The Community Forums during the Taliban regime (1995–2001) were the precursor to the now widely recognized Community Development Councils (CDCs): area-based networks of men and women who, with external support, lead the process of development planning and implementation at the local level.(64) CDCs are central to the National Solidarity Programme (NSP), a flagship initiative of the Government of Afghanistan, which UN-Habitat helped design in 2003.(65) NSP established 32,000 CDCs across 361 districts and financed nearly 65,000 development projects(66) valued at US$ 1.25 billion, including US$ 108 million of community contributions.(67) Although originally intended as a national programme, NSP targets rural districts and villages, not cities. Nevertheless, UN-Habitat applied the NSP model in cities using bilateral funding from donors and in cooperation with municipalities.

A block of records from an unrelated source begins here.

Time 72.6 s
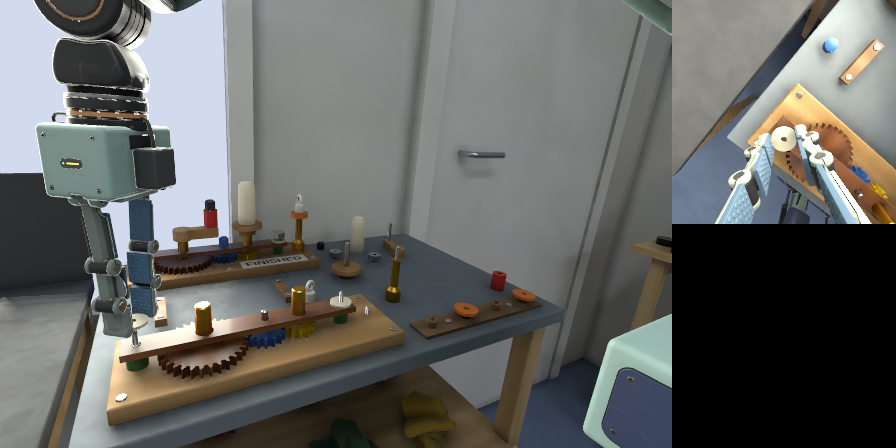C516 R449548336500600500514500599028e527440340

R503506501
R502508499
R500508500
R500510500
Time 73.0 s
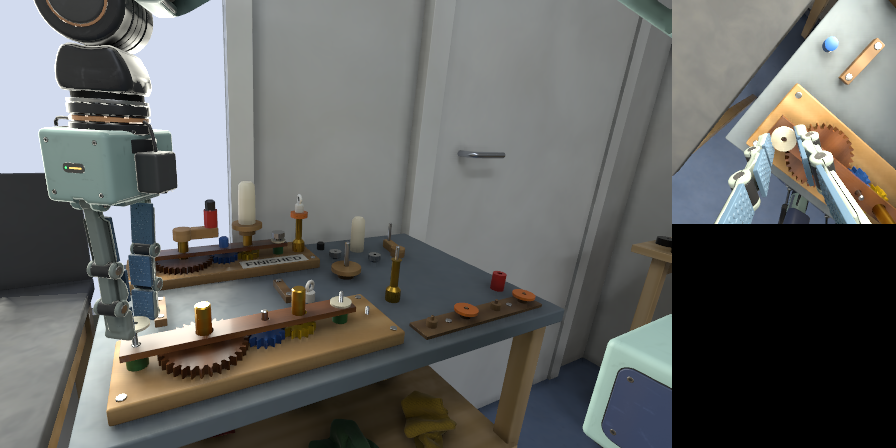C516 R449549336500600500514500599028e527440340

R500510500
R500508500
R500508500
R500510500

b. Urban community development councils (CDCs) as vehicles of co-production
UN-Habitat’s urban CDC approach is very similar to that of village CDCs under the National Solidarity Programme (NSP). An urban CDC includes on average 200–250 neighbouring households living within a defined area. The typical CDC project cycle involves five phases and 15 steps (Table 1).(68) The 15 steps are not always strictly implemented, although the five phases are commonly adhered to:
1) Raising of community awareness through a series of small and large gatherings;
2) Establishment of CDCs through open elections, with voting open to all residents of the neighbourhood (including voting for a chair, secretary and treasurer) and registration with the local municipality;
3) Preparation of a community action plan to identify local needs and priorities, as well as local resources;
4) Sub-project design, review and approval by the municipality; and
5) Project implementation and monitoring through community contracting, where the CDC receives and manages the sub-project funds.
The “people’s process” approach
In most cases there are separate male and female CDCs, with the same geographic boundaries for each. They undertake the processes outlined in Figure 1 simultaneously, sharing their action plans and agreeing on sub-projects for the neighbourhood. If a community is willing, mixed-gender CDCs are established. Mixed-gender CDCs show promise for addressing gender inequalities and empowering women.(69) However, sensitivity is required because they can also do the opposite by reducing women’s opportunity to voice their concerns, needs and priorities in a safe space, which female-only CDCs can often better provide.

The governance structure of urban Afghanistan
A Gozar Assembly (GA), sometimes referred to as an Area Development Council (ADC) and comprised of a cluster of an average of five CDCs, is the next level in the local governance structure (Figure 1). GAs are mixed-gender, composed of representatives from the CDCs, and reflect the culturally rooted model of the wakili gozar in cities (translated as head of the neighbourhood). The GA mandate is to address larger-scale issues (beyond the scale of the CDC) and act as the institutional link between CDCs and the nahia (District).
CDCs and GAs regularly assume other functions beyond implementing infrastructure sub-projects. For example, some have taken the initiative to develop neighbourhood conflict resolution sub-committees, generate livelihoods support activities, support vulnerable households, and implement literacy skills development initiatives. Rather than being a parallel structure to formal local governance, CDCs and GAs are locally accepted entities for collective action at the local level that also foster a sense of civic responsibility.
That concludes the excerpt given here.